In every section, Vesalius enlarged and corrected the work of Galen. Into the details we need not enter: they are all given in Roth’s monograph, and it is a chapter of ancient history not specially illuminating.
Never did a great piece of literary work have a better setting. Vesalius must have had a keen appreciation of the artistic side of the art of printing, and he must also have realized the fact that the masters of the art had by this time moved north of the Alps.
While superintending the printing of the precious work in the winter of 1542-1543 in Basel, Vesalius prepared for the medical school a skeleton from the body of an executed man, which is probably the earliest preparation of the kind in Europe. How little anatomy had been studied at the period may be judged from that fact that there had been no dissection at Basel since 1531.(22) The specimen is now in the Vesalianum, Basel, of which I show you a picture taken by Dr. Harvey Cushing. From the typographical standpoint no more superb volume on anatomy has been issued from any press, except indeed the second edition, issued in 1555. The paper is, as Vesalius directed, strong and good, but it is not, as he asked, always of equal thickness; as a rule it is thick and heavy, but there are copies on a good paper of a much lighter quality. The illustrations drawn by his friend and fellow countryman, van Calcar, are very much in advance of anything previously seen, except those of Leonardo. The title-page, one of the most celebrated pictures in the history of medicine, shows Vesalius in a large amphitheatre (an imaginary one of the artist, I am afraid) dissecting a female subject. He is demonstrating the abdomen to a group of students about the table, but standing in the auditorium are elderly citizens and even women. One student is reading from an open book. There is a monkey on one side of the picture and a dog on the other. Above the picture on a shield are the three weasels, the arms of Vesal. The reproduction which I show you here is from the “Epitome”—a smaller work issued before (?) the “Fabrica,” with rather larger plates, two of which represent nude human bodies and are not reproduced in the great work. The freshest and most beautiful copy is the one on vellum which formerly belonged to Dr. Mead, now in the British Museum, and from it this picture was taken. One of the most interesting features of the book are the full-page illustrations of the anatomy of the arteries, veins and nerves.
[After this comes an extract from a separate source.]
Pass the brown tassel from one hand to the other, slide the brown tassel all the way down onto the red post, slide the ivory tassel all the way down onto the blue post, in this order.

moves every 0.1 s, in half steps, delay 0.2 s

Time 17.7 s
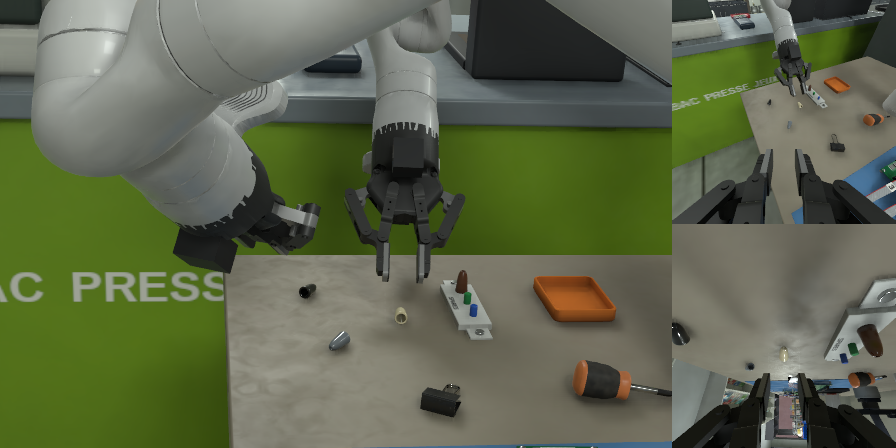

They had not in those days the art of making corrosion preparations, but they could in some way dissect to their finest ramifications the arteries, veins and nerves, which were then spread on boards and dried. Several such preparations are now at the College of Physicians in London, brought from Padua by Harvey. The plates of the muscles are remarkably good, more correct, though not better perhaps, on the whole, than some of Leonardo’s.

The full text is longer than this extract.